Dan is het tijd voor onderzoek op de werkvloer. Het team splitst zich op. Saguatti en Mazzega gaan in het borstkankercentrum in gesprek met mammaverpleegkundigen, verpleegkundig specialisten, fysiotherapeuten en psychologen. Mansel en Marotti installeren zich in een vergaderzaal, waar de dames en heren medici één voor één op de biecht komen. Zij vertellen hoe zij te werk gaan en welke procedures in acht worden genomen. Op de tafel ligt al snel een grote stapel papier, want de delegatie wil alles op schrift na kunnen lezen.

De onderzoekers blijken goed voorbereid. Dossiers nemen zij stap voor stap door. Marotti toont zich vooral vasthoudend als het gaat om procedures. Mansel stelt zijn vragen beleefd en vriendelijk, maar wil wél het naadje van de kous weten. De onderzoekers vragen naar de tijd die zit tussen de eerste aanmelding van een patiënt en de aanvang van de behandeling. Zij zijn gespitst op afwijkingen van de protocollen. Zo kreeg een oudere patiënte het advies om van chemotherapie af te zien. Van Riet legt uit dat het gaat om iemand met meerdere medische problemen voor wie chemo een te zware belasting zou zijn.

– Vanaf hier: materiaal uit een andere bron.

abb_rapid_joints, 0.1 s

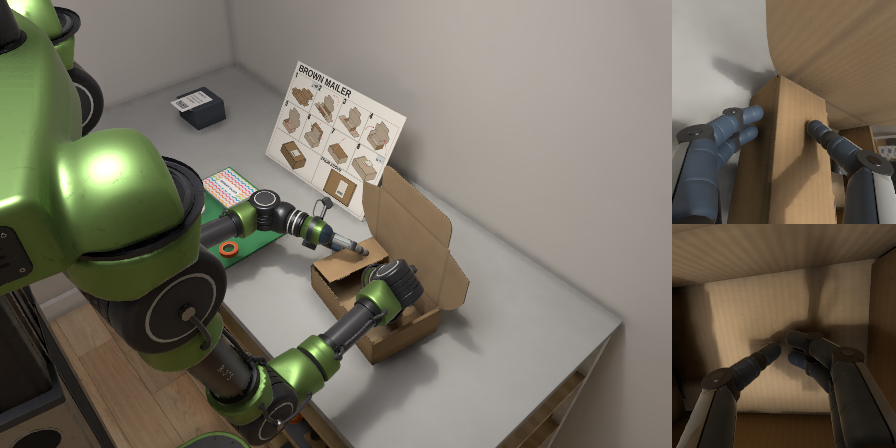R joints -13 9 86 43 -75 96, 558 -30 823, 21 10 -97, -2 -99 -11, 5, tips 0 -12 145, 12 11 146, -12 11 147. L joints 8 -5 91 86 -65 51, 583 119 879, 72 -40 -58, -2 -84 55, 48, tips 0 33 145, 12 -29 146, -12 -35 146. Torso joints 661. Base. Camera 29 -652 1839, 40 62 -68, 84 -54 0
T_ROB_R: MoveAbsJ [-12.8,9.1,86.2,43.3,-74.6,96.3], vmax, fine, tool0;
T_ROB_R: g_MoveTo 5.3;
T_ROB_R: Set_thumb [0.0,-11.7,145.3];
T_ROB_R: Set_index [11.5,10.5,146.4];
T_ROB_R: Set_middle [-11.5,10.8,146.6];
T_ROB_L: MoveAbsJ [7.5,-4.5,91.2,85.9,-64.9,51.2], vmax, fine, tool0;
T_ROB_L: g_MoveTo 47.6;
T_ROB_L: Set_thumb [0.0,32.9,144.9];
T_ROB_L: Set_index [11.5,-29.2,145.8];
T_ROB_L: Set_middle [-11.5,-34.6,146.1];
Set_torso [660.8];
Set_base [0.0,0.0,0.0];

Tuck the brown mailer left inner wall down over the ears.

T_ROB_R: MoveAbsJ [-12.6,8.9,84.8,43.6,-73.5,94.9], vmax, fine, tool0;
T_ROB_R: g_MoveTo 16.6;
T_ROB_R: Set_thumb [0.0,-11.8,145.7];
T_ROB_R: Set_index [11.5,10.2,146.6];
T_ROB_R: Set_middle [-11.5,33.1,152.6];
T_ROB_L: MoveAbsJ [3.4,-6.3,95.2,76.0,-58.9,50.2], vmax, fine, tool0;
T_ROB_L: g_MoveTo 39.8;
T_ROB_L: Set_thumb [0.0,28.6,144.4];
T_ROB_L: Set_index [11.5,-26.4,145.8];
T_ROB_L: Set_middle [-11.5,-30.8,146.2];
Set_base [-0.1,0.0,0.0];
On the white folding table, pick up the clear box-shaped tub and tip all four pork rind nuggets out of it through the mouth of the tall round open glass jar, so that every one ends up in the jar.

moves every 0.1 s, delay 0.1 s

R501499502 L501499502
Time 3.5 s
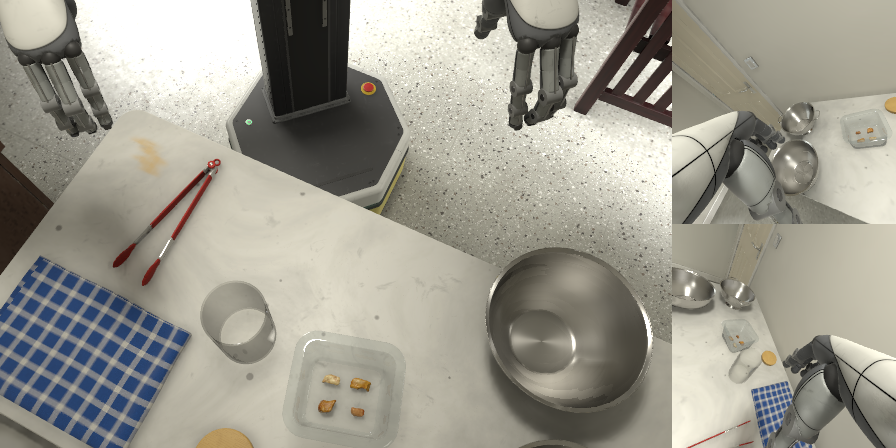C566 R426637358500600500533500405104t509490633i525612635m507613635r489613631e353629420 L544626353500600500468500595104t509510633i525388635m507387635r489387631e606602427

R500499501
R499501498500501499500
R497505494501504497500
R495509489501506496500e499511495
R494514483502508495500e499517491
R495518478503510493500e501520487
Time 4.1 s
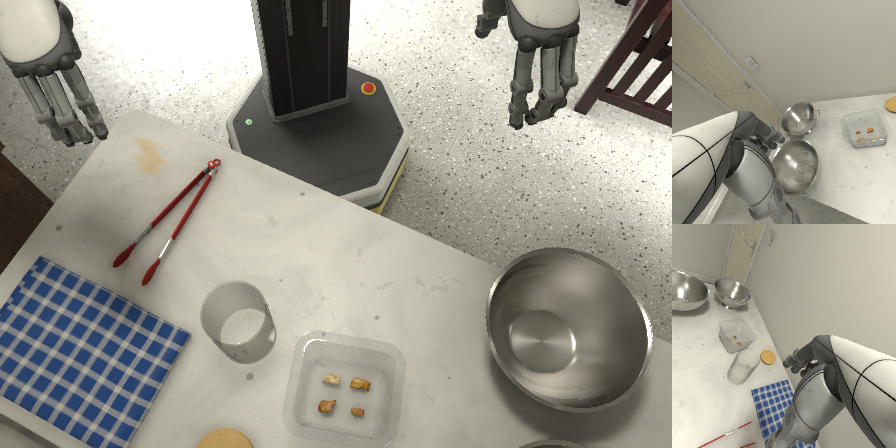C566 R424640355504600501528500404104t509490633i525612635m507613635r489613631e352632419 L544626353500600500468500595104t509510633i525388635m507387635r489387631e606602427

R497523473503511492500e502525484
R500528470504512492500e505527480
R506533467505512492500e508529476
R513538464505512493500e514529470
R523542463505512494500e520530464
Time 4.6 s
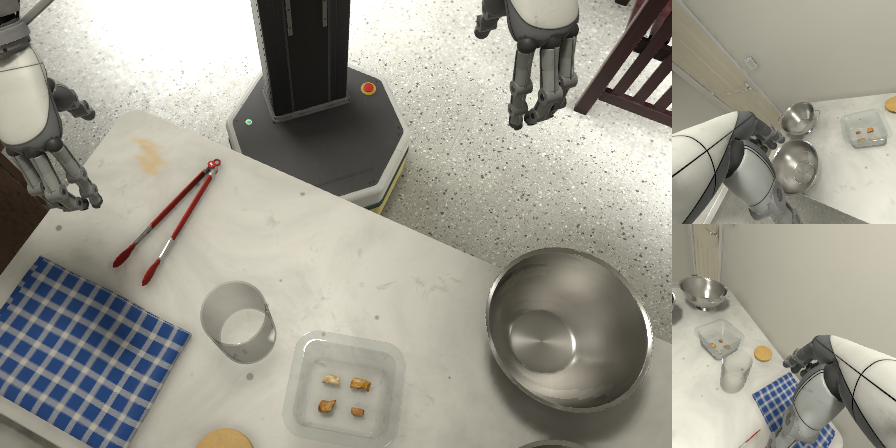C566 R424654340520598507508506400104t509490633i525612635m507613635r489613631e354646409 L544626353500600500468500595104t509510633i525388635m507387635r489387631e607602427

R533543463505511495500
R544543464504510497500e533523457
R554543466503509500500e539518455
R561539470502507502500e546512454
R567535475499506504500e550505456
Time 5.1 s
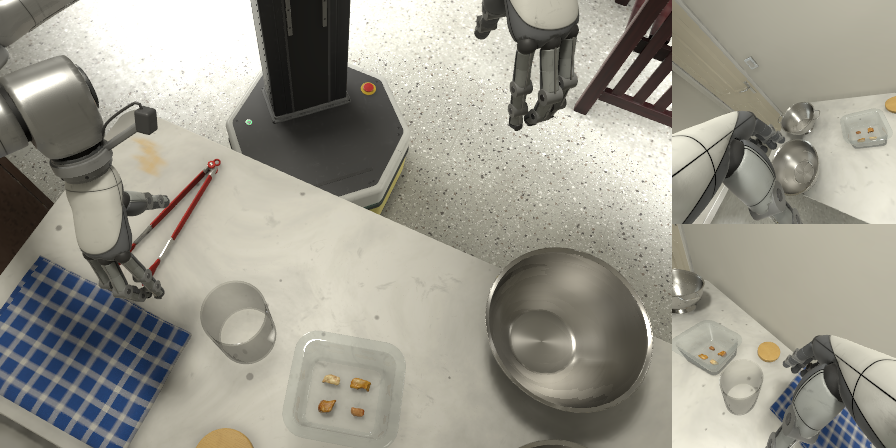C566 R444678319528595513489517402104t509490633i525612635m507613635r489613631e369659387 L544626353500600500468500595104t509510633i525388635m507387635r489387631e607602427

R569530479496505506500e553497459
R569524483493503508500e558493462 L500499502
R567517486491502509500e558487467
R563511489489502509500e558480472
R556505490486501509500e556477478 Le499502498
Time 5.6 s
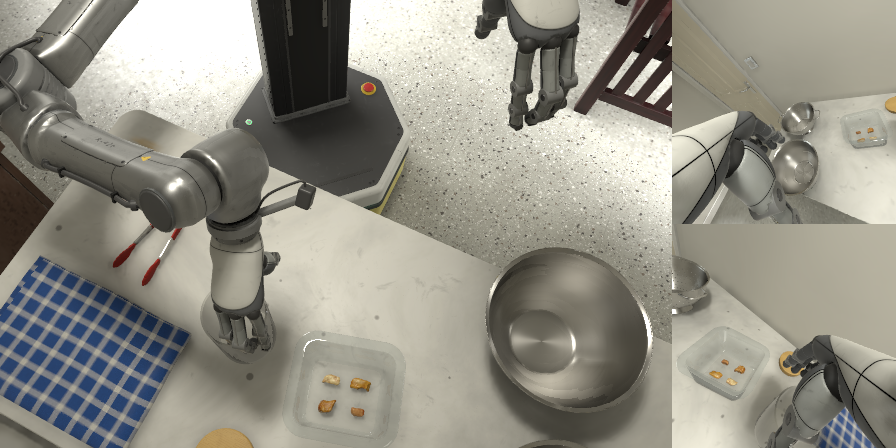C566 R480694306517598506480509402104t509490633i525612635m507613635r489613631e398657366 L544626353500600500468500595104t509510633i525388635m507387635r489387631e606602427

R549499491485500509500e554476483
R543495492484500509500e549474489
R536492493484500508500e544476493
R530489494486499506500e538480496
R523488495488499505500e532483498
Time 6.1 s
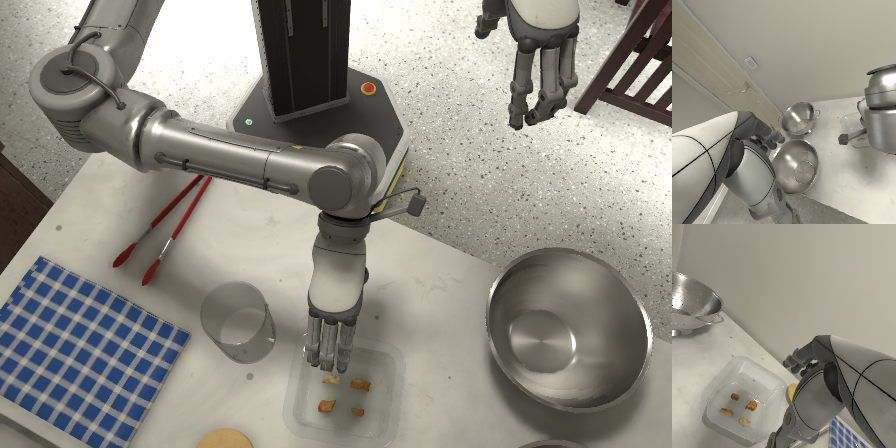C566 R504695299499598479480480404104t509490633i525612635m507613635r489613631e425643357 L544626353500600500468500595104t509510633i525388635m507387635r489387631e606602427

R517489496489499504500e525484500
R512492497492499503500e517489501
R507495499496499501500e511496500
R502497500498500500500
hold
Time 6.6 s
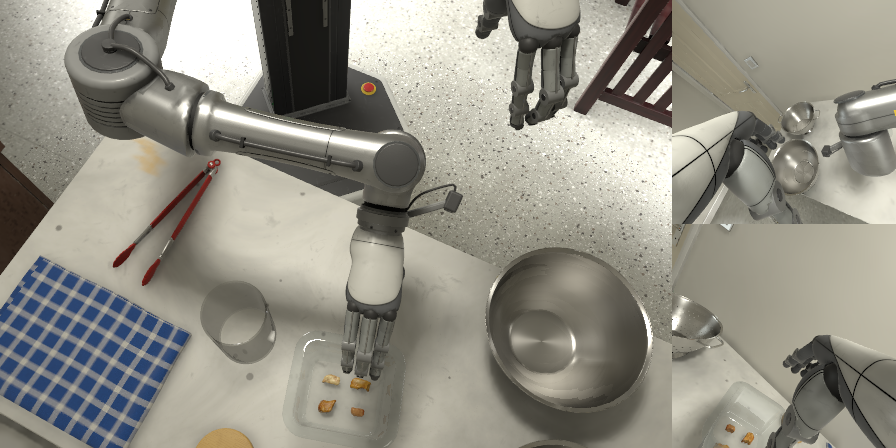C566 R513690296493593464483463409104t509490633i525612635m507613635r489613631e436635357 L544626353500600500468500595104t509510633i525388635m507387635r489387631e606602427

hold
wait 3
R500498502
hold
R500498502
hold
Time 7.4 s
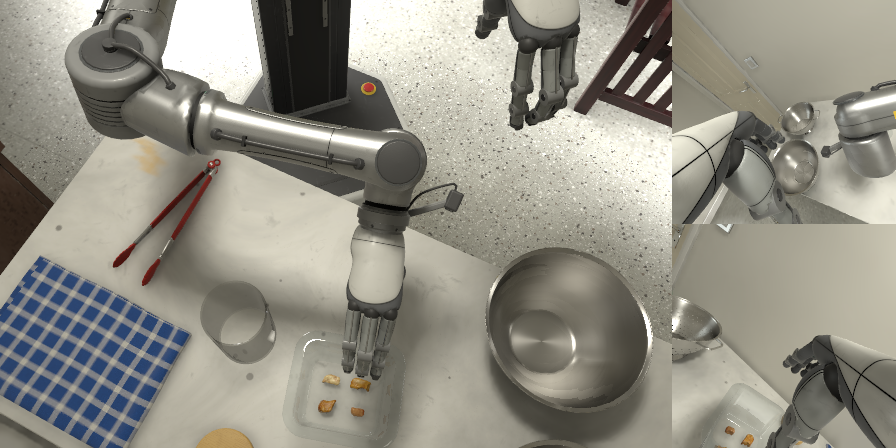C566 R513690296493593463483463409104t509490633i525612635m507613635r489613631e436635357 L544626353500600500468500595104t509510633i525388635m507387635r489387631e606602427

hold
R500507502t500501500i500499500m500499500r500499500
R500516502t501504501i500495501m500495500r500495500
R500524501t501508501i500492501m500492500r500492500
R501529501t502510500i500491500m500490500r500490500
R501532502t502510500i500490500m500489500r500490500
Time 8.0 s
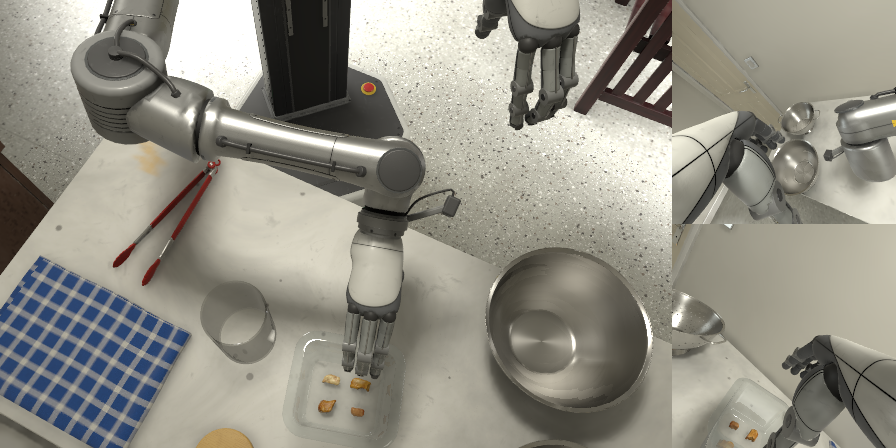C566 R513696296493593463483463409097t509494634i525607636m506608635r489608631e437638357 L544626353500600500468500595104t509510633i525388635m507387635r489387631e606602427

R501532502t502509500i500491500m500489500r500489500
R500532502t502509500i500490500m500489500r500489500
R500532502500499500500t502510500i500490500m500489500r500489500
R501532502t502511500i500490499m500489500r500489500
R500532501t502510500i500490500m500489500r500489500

Als Yvonne van Riet en verpleegkundig specialist Majorie Wijnands hun verhaal hebben gedaan, is plastisch chirurg Maarten Hoogbergen aan de beurt. Zijn taak is om een borst na de operatie, waarbij vaak veel weefsel moet worden weggesneden, te herstellen.

Vliegvissen

Radiotherapeut Peter Paul van der Toorn komt binnen. Hij toont een luchtfoto van het Catharina, waarop te zien is hoe ‘zijn’ bestralingscentrum als een lange gang achter het ziekenhuis ligt en daar aan twee kanten uitsteekt. ,,Wij zijn groter dan het ziekenhuis zelf’’, zegt hij met een glimlach.

Na ruim drie uur interviewen neemt Van der Toorn de gasten mee naar zijn afdeling. Mansel is verrast dat die op de begane grond zit met veel ramen en dus uitzicht. ,,Ik heb in Londen alle zestien bestralingscentra bezocht. Die zaten allemaal ondergronds. Ik heb wekenlang nauwelijks daglicht gezien.’’ Van der Toorn legt uit dat voor dat uitzicht het gebouw wel aan zeer strenge eisen moest voldoen om te voorkomen dat radioactieve straling naar buiten kan doordringen.

Voor Mansel is de dag nog niet voorbij. Hij spoedt zich naar Eindhoven Airport voor een vlucht naar Manchester. Daar moet hij die avond nog een zitting van het lokale medisch tuchtcollege voorzitten. Hoe houdt hij dat leven vol? Met een glimlach: ,,Dit weekeinde ga ik vliegvissen in Schotland, mijn hobby. I love it.’’

De delegatie toont zich na de visitatie tevreden. De Eusoma-erkenning wordt voor drie jaar verlengd.